Autry isn’t wrong when she says that public education is important. But she is wrong when she implies that choosing an alternative to a district school means people don’t value or understand the importance of public education. I can’t speak for all Akron families in this regard. But I can certainly speak for my own.
I spent most of my formative years in a creaky old house with forest green carpet that was located just a few blocks from the Summit County Juvenile Court building and a mere two and a half miles from the current location of LeBron James’s I Promise school. A few months after my sixth birthday, during the summer of 1995, my parents moved my sisters and me to a different home in a nearby suburb. Education was their primary motivation for the move. They wanted their children to attend great public schools, and the APS buildings in our neighborhood didn’t fit the bill.
Up until then, my parents had dealt with the city’s lackluster schools by sending my older sister and me to a nearby private school.

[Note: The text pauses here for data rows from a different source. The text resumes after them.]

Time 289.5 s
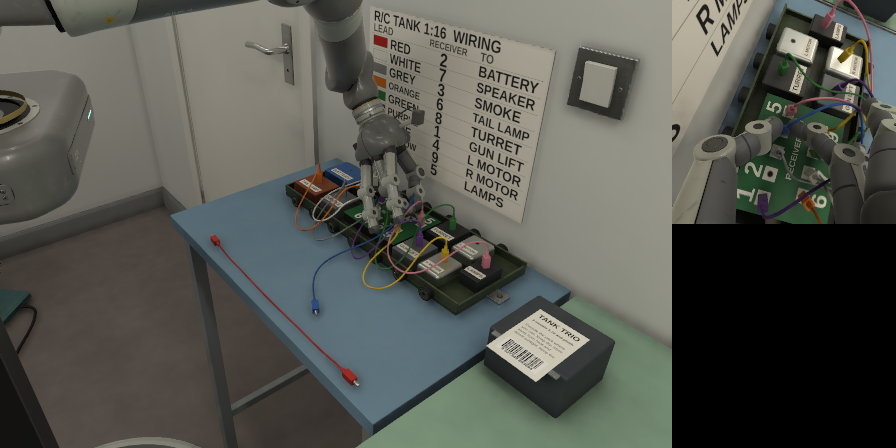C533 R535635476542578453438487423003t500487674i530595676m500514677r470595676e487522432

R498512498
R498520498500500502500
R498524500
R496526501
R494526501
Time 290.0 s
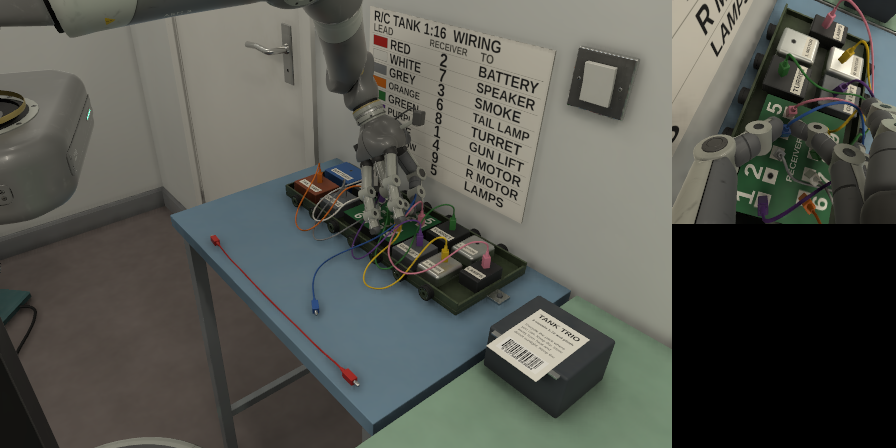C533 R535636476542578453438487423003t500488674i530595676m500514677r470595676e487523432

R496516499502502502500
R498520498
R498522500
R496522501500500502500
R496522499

Doing so was expensive; EdChoice didn’t exist back then, and the only way my parents could afford tuition was by tucking away their annual tax return. It was unsustainable; my younger sister was set to enter kindergarten in the fall of 1996, and there was no way they could afford to send all three of us to private schools. It also wasn’t what they wanted. They wanted us in public schools. My mom, who not only graduated from a public school, but spent decades working in them, was especially bullish about public education.
But valuing public education—actively wanting to enroll in district schools—didn’t mean it was the right choice. The schools available to us were chronically underperforming and weren’t expected to improve any time soon. They weren’t safe, either, at least not in my neighborhood. Like millions of other families, if my parents wanted us to have access to high-performing and safe public schools, they had no choice but to move to a new district. But also like millions of others, we couldn’t afford to move, given our family income. The only reason our 1995 move was possible was because of an unexpected insurance settlement that gave my parents the funds to relocate to a suburb specifically chosen for its excellent public schools.

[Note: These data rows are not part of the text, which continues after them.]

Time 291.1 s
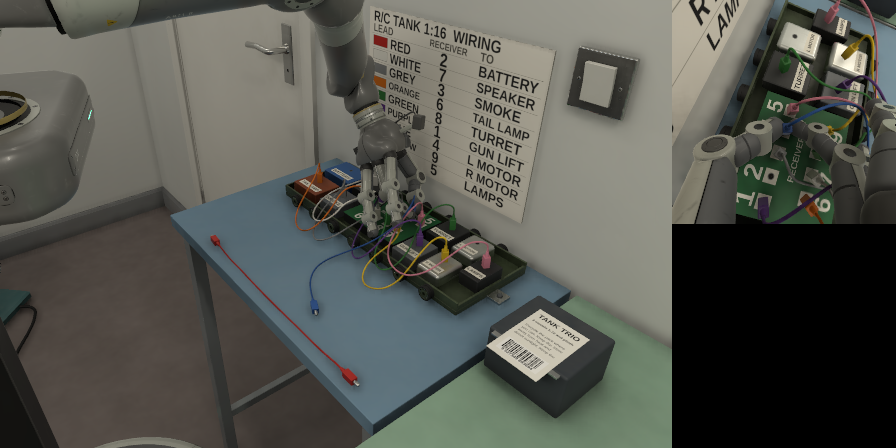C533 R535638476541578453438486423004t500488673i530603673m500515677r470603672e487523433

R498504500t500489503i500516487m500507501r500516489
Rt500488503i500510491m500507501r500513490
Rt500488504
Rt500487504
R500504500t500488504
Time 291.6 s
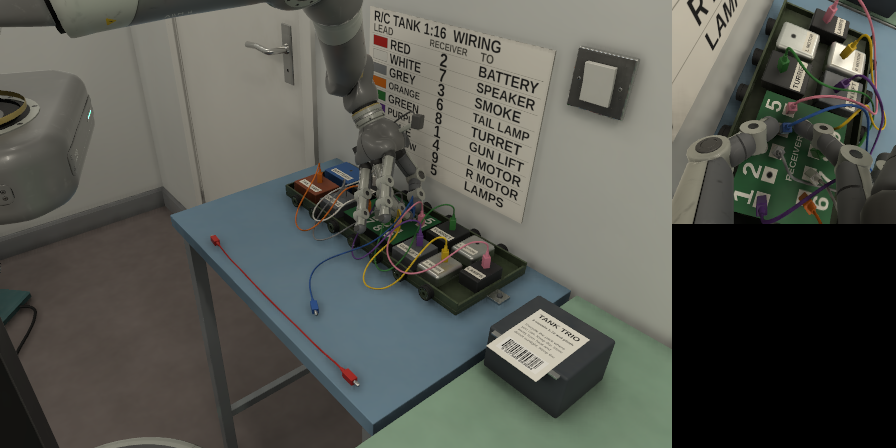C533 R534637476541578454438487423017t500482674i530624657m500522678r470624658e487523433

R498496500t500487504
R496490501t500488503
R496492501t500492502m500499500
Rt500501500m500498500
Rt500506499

It’s been nearly thirty years since my family moved out of the city. A lot has changed since then. Archie the Snowman has moved (but isn’t gone, thank goodness). The empty lot where my sisters and I used to ride our bikes is no longer empty. But the quality of the schools in my old neighborhood—and the rest of the district, too—hasn’t improved. Thousands of families in Akron are just like mine. They want better for their kids but can’t afford to move to find it. They rely on EdChoice scholarships to brighten their kids’ futures.
Meanwhile, board members at APS—those who are partly responsible for the abysmal academic outcomes in my hometown—seem unconcerned with what families want or need. Rather than focusing on improving the schools they oversee so that families actually want to enroll their children, they seek to eliminate other options and force them to attend their “assigned” school, without any regard to whether that school is high quality, safe, or the right fit.
If EdChoice ceases to exist and APS continues to underperform, those who can afford to go elsewhere will. As for everyone else? Well, they’ll just have to settle for low-performing schools. You know, for the greater good.